What is extreme phenotype sequencing? Taking STEPS to improve genome-wide association studies
Sequencing the genomes of patients to pinpoint disease-causing genes is a powerful technology that is leading to new treatments. Genome-wide association studies (GWAS) are able to find thousands of genetic variations associated with diseases and other traits.
Genetic origins of disease: finding a needle in a stack of needles
A major challenge in genome-wide association is designing epidemiological and clinical studies to include all the traits that offer clues to deciphering the genetic origins of a disease pathology. First, there is the problem of deciding which patients to sequence. Also, it’s difficult to identify the culprit genes when one disease is caused by multiple genetic mutations. It’s like trying to find a specific needle in a stack of needles. In the context of spotting gene mutations, you need to find more than just the obvious answer.
Secondary insights into genetic origins of diseases?
Let’s use searching for genes that cause high blood pressure as an example. To reduce the cost of whole sequencing, one way to narrow the number of patients would be to sequence the genomes of only the patients with the highest blood pressure and the patients with the lowest blood pressure.
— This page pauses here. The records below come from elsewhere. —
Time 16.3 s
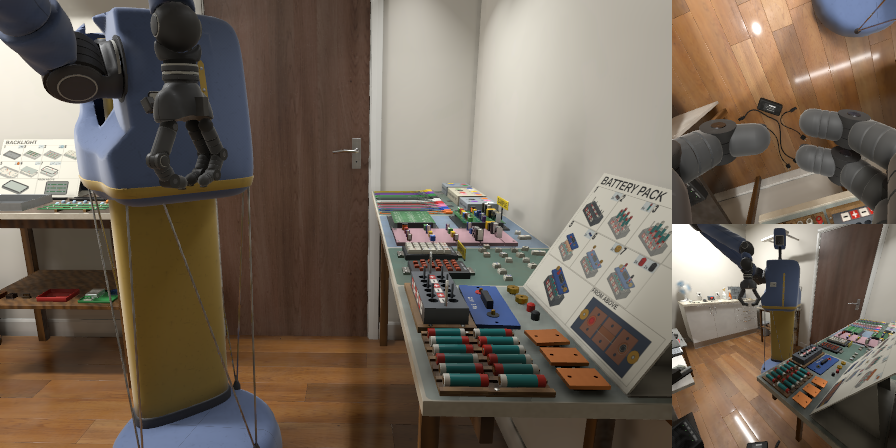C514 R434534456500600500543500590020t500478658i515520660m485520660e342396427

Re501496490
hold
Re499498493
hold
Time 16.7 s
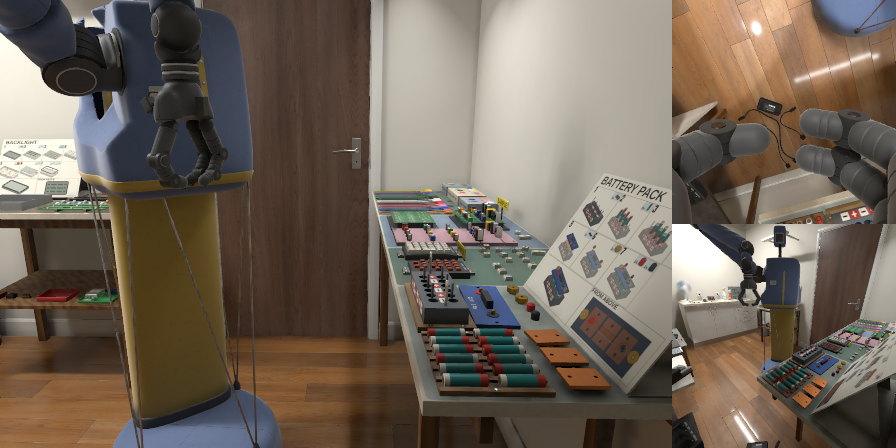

Called extreme phenotype sequencing, such data would offer insights into the genetics of high blood pressure. This approach has proven promising for detecting the complex genetic origins of diseases.
Besides blood pressure, additional secondary traits to consider could be cardiovascular disease or renal disease. Secondary trait association testing without considering the extreme phenotype sequencing design introduces the risk of false-positives, meaning some of those genetic variants identified may not have a valid association with the secondary traits. What if you create biostatistical methods that avoid false-positives?
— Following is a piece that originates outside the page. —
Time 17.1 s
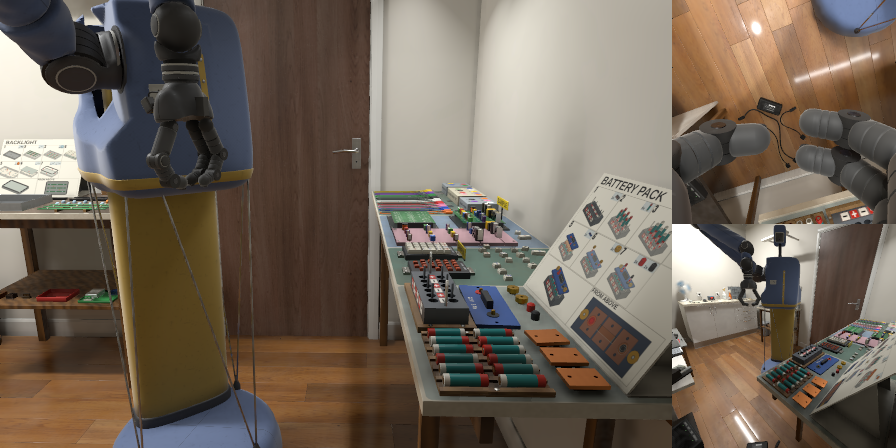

A STEP in the valid and robust direction
Our methods enable researchers designing extreme phenotype sequencing studies to perform “secondary trait association testing.” This process produces the maximum likelihood that the patients who are chosen for sequencing based on a primary trait correlated with secondary traits offer the greatest chance of being genetically relevant to the study.
Published in the journal Biostatistics, our process is a novel secondary trait analysis method researchers can apply to achieve valid genetic association analysis. We dubbed our technique “STs under EPS designs,” or STEPS.
For this publication, we looked at a disorder called benign ethnic neutropenia, a natural condition of abnormally low white blood cells, as an example to evaluate the performance of STEPS.
Genetic studies of neutropenia use white blood cell count as a primary trait. For example, in its extreme phenotype sequencing effort, our project selected subjects with the lowest and highest white blood counts to decipher the genetics of neutropenia. What about platelet count, those cell fragments that cause clotting, based on these available data? We used different statistical methods to identify genetic variations associated with secondary traits that are correlated with a primary trait.
Our method found more genetic variants
In our demonstration, we used about 1,000 samples from people with benign ethnic neutropenia to show the performance of STEPS. We considered seven secondary traits, including platelet count, in the analysis. To test the methods, we divided the identified genetic variants into three groups with high, moderate and low possible correlation with secondary traits based on existing results on GWAS catalog. Our STEPS method identified more genetic variants that were highly possible correlated with secondary traits than the other methods. This demonstrated our method was more valid and robust for identifying genetic variants associated with secondary traits that are correlated with the disorder.
We made STEPS publicly available so any researcher can apply this process to their data and determine whether their secondary trait analysis is valid.